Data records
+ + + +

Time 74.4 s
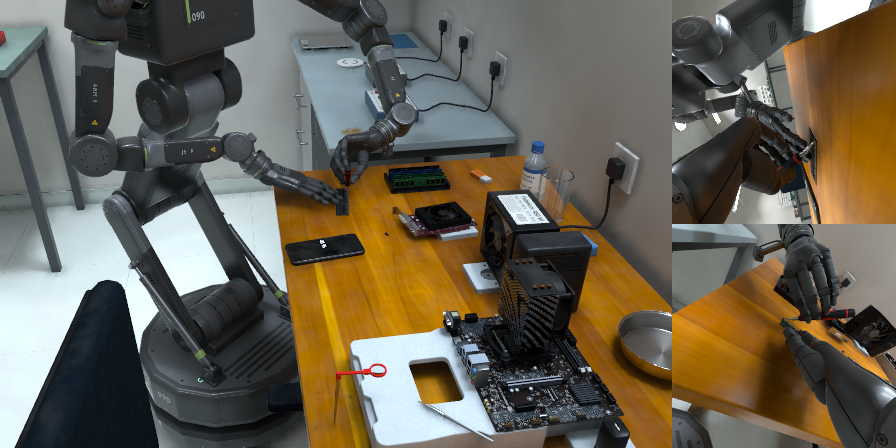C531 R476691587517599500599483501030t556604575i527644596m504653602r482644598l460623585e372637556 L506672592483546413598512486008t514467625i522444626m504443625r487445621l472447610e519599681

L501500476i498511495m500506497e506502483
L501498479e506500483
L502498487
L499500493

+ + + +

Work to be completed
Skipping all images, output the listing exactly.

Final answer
Time 74.4 s
C531 R476691587517599500599483501030t556604575i527644596m504653602r482644598l460623585e372637556 L506672592483546413598512486008t514467625i522444626m504443625r487445621l472447610e519599681

L501500476i498511495m500506497e506502483
L501498479e506500483
L502498487
L499500493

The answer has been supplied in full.